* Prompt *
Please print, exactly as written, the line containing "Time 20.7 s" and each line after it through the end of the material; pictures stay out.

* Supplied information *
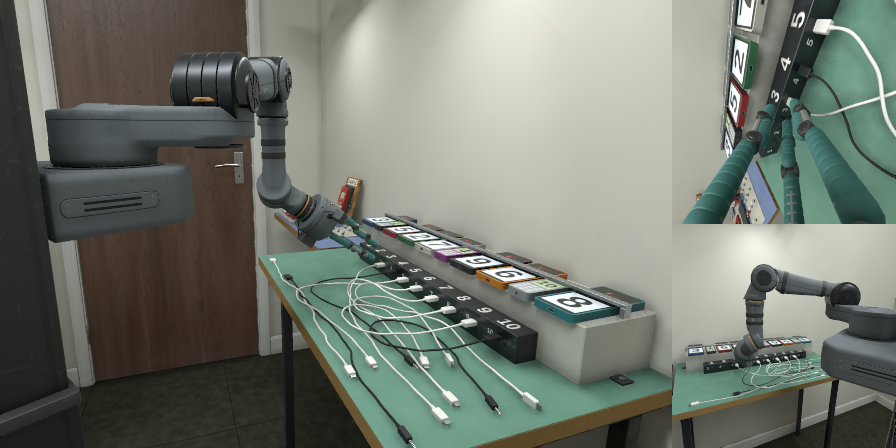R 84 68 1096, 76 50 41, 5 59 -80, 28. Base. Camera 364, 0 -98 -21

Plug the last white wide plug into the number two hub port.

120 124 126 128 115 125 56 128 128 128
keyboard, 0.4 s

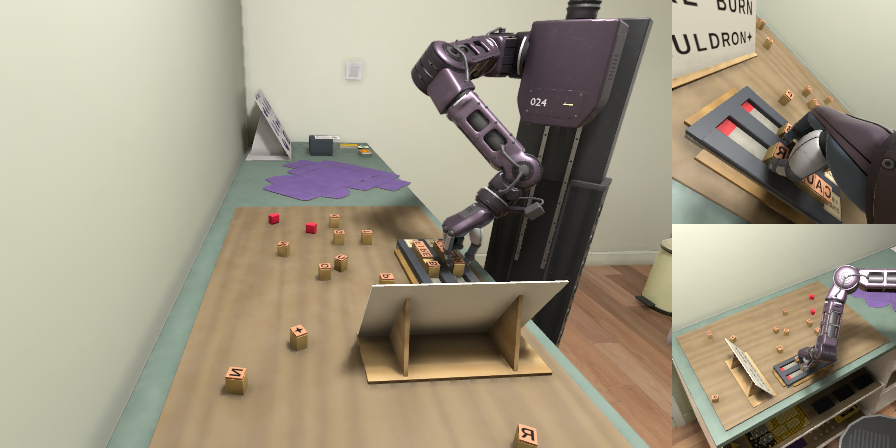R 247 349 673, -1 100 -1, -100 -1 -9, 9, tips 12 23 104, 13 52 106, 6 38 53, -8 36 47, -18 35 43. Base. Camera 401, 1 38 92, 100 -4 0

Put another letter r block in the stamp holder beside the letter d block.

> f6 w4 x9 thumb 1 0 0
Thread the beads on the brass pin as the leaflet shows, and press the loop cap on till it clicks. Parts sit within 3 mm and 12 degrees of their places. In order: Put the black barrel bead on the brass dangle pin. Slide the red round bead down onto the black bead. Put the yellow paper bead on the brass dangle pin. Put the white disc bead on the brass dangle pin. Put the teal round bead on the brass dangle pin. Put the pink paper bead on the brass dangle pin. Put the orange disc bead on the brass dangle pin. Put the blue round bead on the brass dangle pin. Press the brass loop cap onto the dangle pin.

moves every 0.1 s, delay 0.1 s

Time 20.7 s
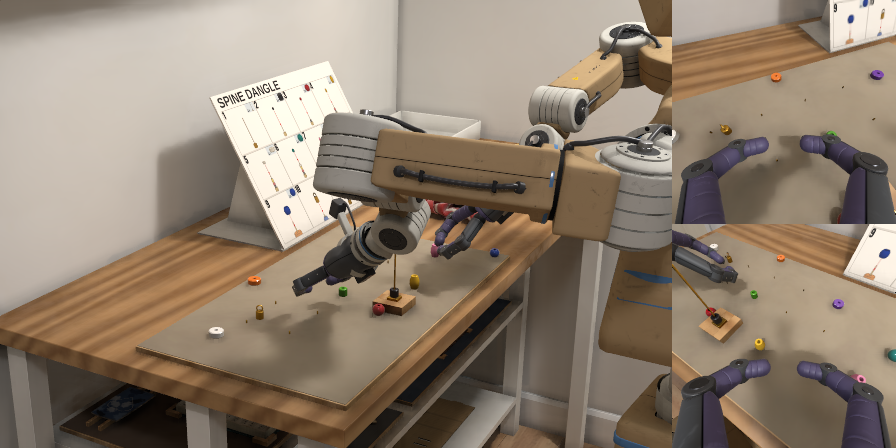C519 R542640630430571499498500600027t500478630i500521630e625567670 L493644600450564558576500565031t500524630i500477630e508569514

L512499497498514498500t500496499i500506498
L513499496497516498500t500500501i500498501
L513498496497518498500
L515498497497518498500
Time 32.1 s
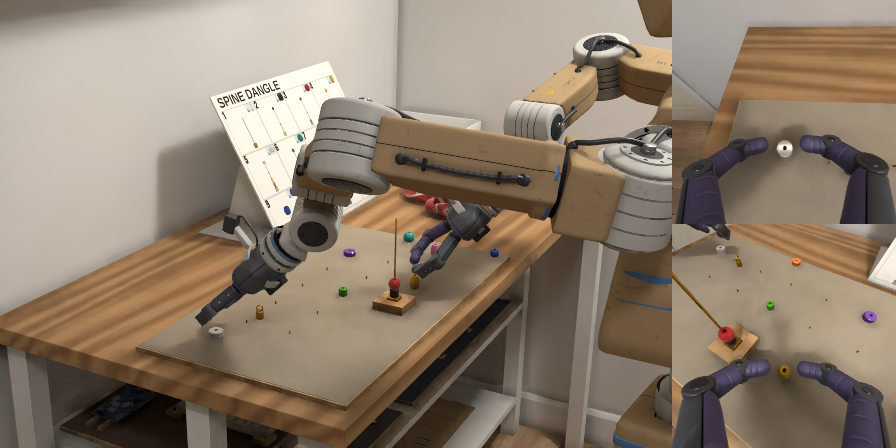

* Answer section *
Time 20.7 s
C519 R542640630430571499498500600027t500478630i500521630e625567670 L493644600450564558576500565031t500524630i500477630e508569514

L512499497498514498500t500496499i500506498
L513499496497516498500t500500501i500498501
L513498496497518498500
L515498497497518498500
Time 32.1 s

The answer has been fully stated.